RESULTS: ADSC integrated in Col I microspheres and cultured demonstrated release from microsphere and growth on tissue culture plate (Figure 1). Additionally, over 6 days in culture, ADSC migrated from their microsphere attached to the cartilage explant and spread on damaged cartilage tissue as seen by the spread of fluorescence outside of the stationary ADSC/MabCII microsphere (Figure 1). This migration was again demonstrated by scanning electron photography of stationary 5ul ADSC + Col I pellets after 4 days of incubation on trypsinized cartilage explants. The images exhibited ADSC viability on day 4 by capturing active cell division on the damaged cartilage (Figure 2). Finally, IVIS imaging of quantified fluorescence showed targeting of only ADSC/Col I/ MabCII microspheres to damaged cartilage at 4 hours, while the explants incubated alone or with ADSC or ADSC/Col I exhibited no florescence at this time point (Figure 3). ADSC/Col I linked MabCII pellets remained fluorescent on damaged cartilage at 24 hours.
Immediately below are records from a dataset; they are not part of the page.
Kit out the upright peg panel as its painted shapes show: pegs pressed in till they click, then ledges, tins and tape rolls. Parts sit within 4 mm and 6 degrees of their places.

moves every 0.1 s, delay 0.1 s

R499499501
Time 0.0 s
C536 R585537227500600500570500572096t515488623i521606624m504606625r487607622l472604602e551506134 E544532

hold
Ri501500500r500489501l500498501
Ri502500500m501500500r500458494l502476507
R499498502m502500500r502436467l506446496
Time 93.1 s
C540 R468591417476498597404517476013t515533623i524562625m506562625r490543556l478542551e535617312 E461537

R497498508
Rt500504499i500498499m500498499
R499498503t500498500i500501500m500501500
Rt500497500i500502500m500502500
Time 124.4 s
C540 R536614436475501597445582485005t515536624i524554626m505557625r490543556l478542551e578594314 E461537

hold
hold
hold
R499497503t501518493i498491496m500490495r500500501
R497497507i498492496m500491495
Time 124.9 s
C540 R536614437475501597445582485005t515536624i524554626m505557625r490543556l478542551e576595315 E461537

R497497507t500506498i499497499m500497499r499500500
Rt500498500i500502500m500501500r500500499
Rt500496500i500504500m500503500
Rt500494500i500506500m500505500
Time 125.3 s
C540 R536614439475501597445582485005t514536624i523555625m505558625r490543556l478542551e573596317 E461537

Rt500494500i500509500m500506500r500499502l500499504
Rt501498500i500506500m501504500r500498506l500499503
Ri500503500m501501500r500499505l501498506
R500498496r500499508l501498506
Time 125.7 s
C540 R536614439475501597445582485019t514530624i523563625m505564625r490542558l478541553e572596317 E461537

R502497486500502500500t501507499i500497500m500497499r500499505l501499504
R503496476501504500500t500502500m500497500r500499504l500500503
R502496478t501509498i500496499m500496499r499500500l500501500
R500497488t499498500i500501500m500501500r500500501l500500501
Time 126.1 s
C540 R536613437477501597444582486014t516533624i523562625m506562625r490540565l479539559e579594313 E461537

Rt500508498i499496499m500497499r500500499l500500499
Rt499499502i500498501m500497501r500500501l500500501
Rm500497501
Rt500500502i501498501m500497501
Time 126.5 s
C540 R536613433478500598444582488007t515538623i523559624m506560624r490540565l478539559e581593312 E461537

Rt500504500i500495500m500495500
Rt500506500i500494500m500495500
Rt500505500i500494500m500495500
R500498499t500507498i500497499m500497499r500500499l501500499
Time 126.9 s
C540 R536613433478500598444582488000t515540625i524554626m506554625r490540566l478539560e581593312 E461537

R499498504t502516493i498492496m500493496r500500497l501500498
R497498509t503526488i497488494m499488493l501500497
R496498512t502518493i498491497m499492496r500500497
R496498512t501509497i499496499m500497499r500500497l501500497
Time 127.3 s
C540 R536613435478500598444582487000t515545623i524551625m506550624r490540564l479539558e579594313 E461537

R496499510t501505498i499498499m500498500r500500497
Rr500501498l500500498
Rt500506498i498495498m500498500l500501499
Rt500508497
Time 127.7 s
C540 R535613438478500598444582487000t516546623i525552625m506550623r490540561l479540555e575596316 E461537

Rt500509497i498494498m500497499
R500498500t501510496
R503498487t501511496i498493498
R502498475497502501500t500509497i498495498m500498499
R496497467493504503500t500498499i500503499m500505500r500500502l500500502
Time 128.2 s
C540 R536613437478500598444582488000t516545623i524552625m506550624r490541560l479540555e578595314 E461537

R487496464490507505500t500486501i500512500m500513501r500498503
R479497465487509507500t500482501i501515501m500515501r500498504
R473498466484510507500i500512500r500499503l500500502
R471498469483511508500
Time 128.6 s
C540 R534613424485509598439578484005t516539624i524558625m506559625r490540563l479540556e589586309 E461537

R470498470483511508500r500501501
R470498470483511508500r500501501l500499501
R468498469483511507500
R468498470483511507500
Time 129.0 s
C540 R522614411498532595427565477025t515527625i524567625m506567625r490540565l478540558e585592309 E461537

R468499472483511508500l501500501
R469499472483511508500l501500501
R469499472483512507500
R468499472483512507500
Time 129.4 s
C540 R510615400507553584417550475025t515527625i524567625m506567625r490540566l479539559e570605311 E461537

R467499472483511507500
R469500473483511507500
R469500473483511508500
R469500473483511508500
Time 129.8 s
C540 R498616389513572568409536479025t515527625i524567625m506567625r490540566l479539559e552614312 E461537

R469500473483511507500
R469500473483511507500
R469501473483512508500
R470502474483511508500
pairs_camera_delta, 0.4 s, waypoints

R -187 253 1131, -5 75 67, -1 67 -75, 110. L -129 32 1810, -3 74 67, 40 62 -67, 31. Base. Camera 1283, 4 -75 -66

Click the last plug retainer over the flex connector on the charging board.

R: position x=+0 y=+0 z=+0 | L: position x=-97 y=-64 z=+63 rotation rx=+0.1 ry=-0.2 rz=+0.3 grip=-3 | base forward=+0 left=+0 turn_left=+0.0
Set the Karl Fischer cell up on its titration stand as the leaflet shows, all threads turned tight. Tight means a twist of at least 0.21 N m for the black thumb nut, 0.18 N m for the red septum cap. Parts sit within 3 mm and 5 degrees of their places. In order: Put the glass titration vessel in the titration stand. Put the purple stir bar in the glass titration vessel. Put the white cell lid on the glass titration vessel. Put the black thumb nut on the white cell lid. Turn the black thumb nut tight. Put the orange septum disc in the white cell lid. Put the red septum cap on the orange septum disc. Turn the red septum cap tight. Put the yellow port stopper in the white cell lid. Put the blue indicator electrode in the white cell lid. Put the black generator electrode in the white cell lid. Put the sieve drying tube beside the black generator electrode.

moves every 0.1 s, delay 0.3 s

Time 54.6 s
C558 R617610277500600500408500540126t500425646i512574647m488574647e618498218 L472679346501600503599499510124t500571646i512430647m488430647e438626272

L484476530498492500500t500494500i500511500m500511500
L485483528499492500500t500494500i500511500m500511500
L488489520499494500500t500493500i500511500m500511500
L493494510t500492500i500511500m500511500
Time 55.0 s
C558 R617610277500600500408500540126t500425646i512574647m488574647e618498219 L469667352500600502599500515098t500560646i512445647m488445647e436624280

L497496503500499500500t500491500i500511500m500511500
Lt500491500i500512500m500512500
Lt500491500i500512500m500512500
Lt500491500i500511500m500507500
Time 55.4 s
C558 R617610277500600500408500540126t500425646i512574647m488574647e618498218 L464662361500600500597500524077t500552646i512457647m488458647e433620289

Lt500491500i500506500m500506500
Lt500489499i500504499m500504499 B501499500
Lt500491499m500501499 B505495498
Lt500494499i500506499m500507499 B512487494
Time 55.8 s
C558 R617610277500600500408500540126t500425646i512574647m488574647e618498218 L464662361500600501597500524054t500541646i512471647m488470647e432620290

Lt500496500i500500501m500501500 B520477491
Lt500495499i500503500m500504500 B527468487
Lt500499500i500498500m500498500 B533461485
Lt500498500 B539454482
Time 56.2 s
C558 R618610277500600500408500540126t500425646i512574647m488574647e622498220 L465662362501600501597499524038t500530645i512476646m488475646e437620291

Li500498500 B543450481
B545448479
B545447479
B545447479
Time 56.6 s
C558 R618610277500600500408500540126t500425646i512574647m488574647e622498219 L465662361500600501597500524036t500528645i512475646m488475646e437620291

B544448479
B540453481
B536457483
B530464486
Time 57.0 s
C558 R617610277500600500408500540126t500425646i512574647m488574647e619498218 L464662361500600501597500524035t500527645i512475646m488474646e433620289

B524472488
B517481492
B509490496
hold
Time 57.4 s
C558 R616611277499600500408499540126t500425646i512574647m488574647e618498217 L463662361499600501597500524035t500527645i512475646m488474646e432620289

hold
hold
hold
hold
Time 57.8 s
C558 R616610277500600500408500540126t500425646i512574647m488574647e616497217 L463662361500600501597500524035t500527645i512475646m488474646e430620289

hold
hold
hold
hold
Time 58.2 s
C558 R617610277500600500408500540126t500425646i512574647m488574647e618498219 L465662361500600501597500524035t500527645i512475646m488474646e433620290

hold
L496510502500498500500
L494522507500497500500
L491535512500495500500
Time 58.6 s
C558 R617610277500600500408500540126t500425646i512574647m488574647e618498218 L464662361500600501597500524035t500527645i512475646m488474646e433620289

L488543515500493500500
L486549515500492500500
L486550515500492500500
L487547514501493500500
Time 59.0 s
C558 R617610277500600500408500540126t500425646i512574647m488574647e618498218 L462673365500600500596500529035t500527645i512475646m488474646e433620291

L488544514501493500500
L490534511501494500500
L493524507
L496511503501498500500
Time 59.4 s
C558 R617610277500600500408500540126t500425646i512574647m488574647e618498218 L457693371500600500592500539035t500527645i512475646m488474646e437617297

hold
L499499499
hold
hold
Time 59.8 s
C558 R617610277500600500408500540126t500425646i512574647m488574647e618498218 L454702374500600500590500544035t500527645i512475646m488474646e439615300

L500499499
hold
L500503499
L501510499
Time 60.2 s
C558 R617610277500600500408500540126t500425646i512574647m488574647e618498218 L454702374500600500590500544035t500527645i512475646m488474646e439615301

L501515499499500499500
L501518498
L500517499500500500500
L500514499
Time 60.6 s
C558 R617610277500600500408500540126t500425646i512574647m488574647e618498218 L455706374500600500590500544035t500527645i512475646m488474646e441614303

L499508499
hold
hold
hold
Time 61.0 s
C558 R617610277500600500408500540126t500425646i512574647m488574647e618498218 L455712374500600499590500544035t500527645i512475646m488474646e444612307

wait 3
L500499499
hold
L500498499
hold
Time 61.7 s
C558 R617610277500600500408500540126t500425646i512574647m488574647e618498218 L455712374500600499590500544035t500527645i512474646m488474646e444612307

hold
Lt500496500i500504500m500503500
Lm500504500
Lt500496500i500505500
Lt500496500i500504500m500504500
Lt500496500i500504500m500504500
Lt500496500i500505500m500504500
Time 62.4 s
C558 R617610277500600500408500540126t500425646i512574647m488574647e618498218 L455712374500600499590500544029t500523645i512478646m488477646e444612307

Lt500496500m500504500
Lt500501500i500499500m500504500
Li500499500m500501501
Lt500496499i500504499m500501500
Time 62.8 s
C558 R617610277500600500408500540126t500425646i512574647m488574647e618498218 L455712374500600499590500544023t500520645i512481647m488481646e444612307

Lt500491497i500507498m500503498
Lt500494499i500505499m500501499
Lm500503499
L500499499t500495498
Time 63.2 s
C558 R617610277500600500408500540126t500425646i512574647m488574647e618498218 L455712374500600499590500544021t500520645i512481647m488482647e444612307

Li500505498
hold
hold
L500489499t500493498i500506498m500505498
DISCUSSION: Adipose tissue derived mesenchymal stem cell regenerative therapy for regrowth of damaged cartilage for osteoarthritis relies on ADSC’s ability to differentiate into chondrocytes on damaged hyaline cartilage tissue. We demonstrate in vitro that the use of a CII targeting MabCII linked to a Col I scaffold induced chondrogenesis of ADSC and increased the specificity and rapidity whereby ADSC can be delivered to osteoarthritic tissue. Our targeted pellets not only bound more rapidly to damaged cartilage, but they also remained attached after 24hrs and migrated onto the damaged cartilage. These results show promise for an in vivo study using our MabCII targeted Col I microspheres as an intra-articular injectable therapeutic treatment for osteoarthritis.

SIGNIFICANCE: The creation of an injectable cellular scaffold with ability to target ADSC to type-II collagen on damaged hyaline cartilage increases the localization of mesenchymal stem cells to an osteoarthritic lesion at early stages. This increases ADSC therapeutic potential as a treatment for OA.

REFERENCES: 1. Bhatti F, Kim SJ, Yi AK, Hasty K.A., Cho. H. “Cytoprotective Role of Vitamin E in Porcine Adipose-Tissue Derived Mesenchymal Stem Cells against Hydrogen-peroxide Induced Oxidative Stress” Cell and Tissue Research. 2018, 374(1):111-120. (PMID: 29951700). 2. Bedingfield SK, Colazo JM, Yu F, Liu DD, Jackson MA, Himmel LE, Cho H, Crofford LJ, Hasty KA, Duvall CL. Amelioration of post-traumatic osteoarthritis via nanoparticle depots delivering small interfering RNA to damaged cartilage. Nat Biomed Eng. 2021 Sep;5(9):1069-1083. (PMID: 34413494).